One Singaporean, Andy Lau, had a bit of an awkward encounter with his postman recently. While he was at home on 26 December, he heard a knock on his front door. By the time he answered the door, a few seconds later, there was no one there. Only a Singapore Post note was left informing him that the delivery was unsuccessful. Mr Lau who was expecting a delivery then sprinted down and found the man’s bike where he waited. When the delivery man came back to his vehicle, Mr Lau confronted him and the man said he apparently waited for more than 20 minutes before leaving. Mr Lau also noted that the man couldn’t really explain himself when confronted.
Clearly, the SingPost delivery man didn’t actually wait 20 minutes at Mr Lau’s front door. Instead, he simply knocked and immediately left. This is an almost universal experience. We’ve all been in this situation before when you’re home, heard no knock on your door, but then later find a ‘failure of delivery’ notice instead. It makes you wonder if the delivery man even tried to do his job.
In response, SingPost said they would look into the matter. From their investigations, SingPost said that their delivery man followed protocal – knocking on the door, waiting at least 45 seconds for a response, and leaving if no one answers. SingPost claims that the delivery man and Mr Lau ‘just missed each other’. That contradicts the man’s own claim that he waited 20 minutes for Mr Lau to open the door. To this, SingPost said the man isn’t fluent in English and therefore couldn’t properly express himself to Mr Lau when confronted.
In their statement, SingPost also emphasised that they have around 3 million items coming through their network each day and they have clear operational procedures in place to ensure that everything is delivered efficiently.
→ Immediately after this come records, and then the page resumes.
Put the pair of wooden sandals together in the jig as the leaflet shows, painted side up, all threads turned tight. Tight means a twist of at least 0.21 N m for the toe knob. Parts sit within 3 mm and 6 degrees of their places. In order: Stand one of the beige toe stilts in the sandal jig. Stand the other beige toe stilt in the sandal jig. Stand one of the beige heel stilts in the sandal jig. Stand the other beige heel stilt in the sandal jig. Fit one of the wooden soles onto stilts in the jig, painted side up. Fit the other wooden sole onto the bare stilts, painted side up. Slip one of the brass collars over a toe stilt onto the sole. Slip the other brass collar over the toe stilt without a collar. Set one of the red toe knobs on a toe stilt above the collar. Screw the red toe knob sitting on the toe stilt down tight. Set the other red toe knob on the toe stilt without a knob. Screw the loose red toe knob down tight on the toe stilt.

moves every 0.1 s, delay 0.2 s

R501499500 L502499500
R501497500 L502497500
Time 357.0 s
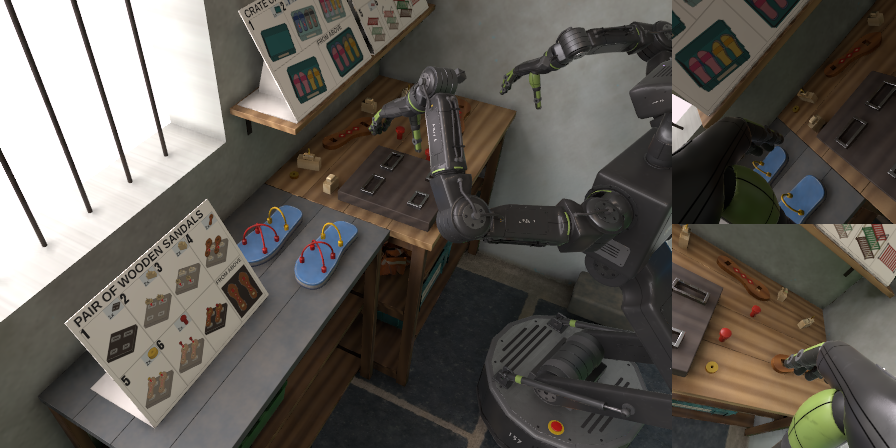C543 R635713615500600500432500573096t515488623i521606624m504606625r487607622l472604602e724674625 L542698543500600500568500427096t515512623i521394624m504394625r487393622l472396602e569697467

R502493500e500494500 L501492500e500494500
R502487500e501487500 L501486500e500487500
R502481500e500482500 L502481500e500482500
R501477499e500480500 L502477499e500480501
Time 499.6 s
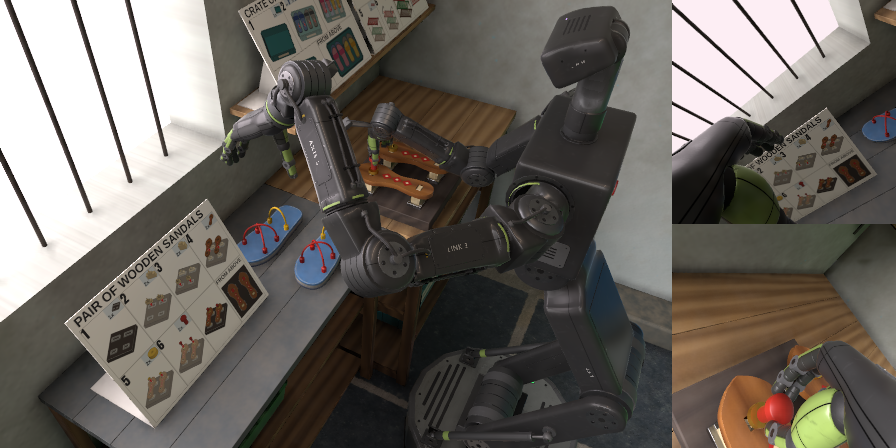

It just so happens that this time, the so called operational procedure seems to have failed both SingPost and their customer. Is 45 seconds really enough time for a person to stop what they’re doing and get to the door? And why did the delivery man say he waited 20 minutes when he clearly did not?
This isn’t the first time SingPost has made it into the news. Earlier this year, a SingPost employee was dismissed after it was revealed that the has thrown away a stack of mail into the rubbish bin at a condominium.
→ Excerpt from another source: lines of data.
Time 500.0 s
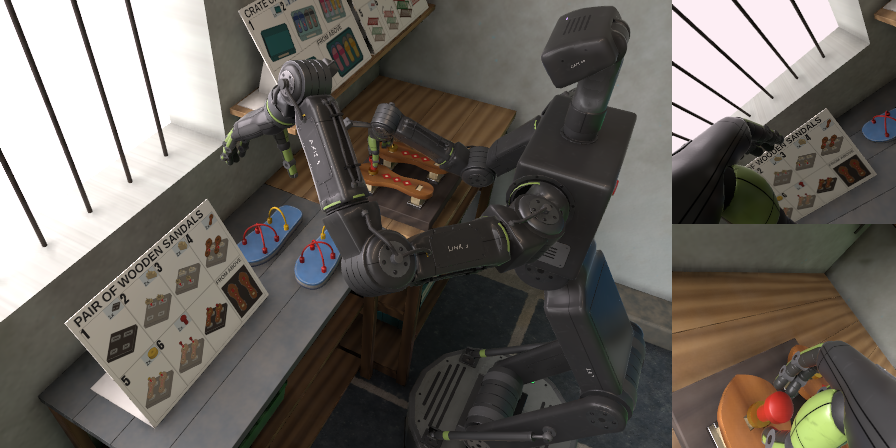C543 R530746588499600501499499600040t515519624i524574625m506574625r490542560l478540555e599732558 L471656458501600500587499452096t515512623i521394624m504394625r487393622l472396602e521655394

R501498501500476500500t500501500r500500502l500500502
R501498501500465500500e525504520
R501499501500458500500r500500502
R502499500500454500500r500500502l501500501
The man who is a Chinese national admitted to throwing the mail away when he was confronted by a resident with a camera. He said he had over 2,600 mail to deliver every day while the Malay staff had a much lighter load. He added that he is only paid $120 per day without overtime pay. He then added that he was supposed to go see a doctor that day for his hurt ankle but wasn’t allowed to take the day off.
In response, SingPost simply said that they do not condone the man’s actions and have dismissed him after he admitted to the act during their inquiry.
Now, throwing away mail is an offence under the Postal Service Act so it makes sense that action was taken against this particular employee. SingPost replied to TOC’s query that it had filed a police report.
However, it seems that SingPost conveniently glossed over the issues that were raised in the video by their employee. He was working overtime without pay, had over 2,600 mail to deliver per day which was apparently much fewer than his Malay counterparts, and he wasn’t allowed a day off to go see a doctor about his injured ankle. That’s harsh.
Unfortunately, it seems SingPost have been glossing over these issues for years now, particularly after it was privatised back in 1992 and listed on SGX in 2003. Back in 2012, a netizen wrote a letter about his parents who are both employees of SingPost. His letter details the struggles they face as SingPost employees, working from 1pm to 8pm every day with no leave benefits, CPF contributions, basic insurance, or medical coverage. He also noted in his letter that he’s brought up the matter to SingPost but nothing changed.
In reply, SingPost clarified that CPF and benefits are only provided to full-time employees while the man’s parents were only part-time employees under the Neighbourhood Postman (NP) scheme who do not qualify for benefits. Apparently, NPs enjoy flexibility of sharing their job with a registered assistant. But if they want CPF, they’ll have to transition to full-time instead.
This 2012 case is a difficult situation – part-time workers aren’t afforded the same benefits as full-time workers and that’s understandable. But surely in this case and the one before with the Chinese postman, SingPost should be doing better to take care of ALL of their employees, regardless of their employment status? After all, they are SingPost employees and no employer should be taking advantage of their staff, whether full- or part-time, local or foreign.
Clearly there is a real need for change in the current system – something should be done to protect postal workers in Singapore, which naturally would lead to better customer service as well.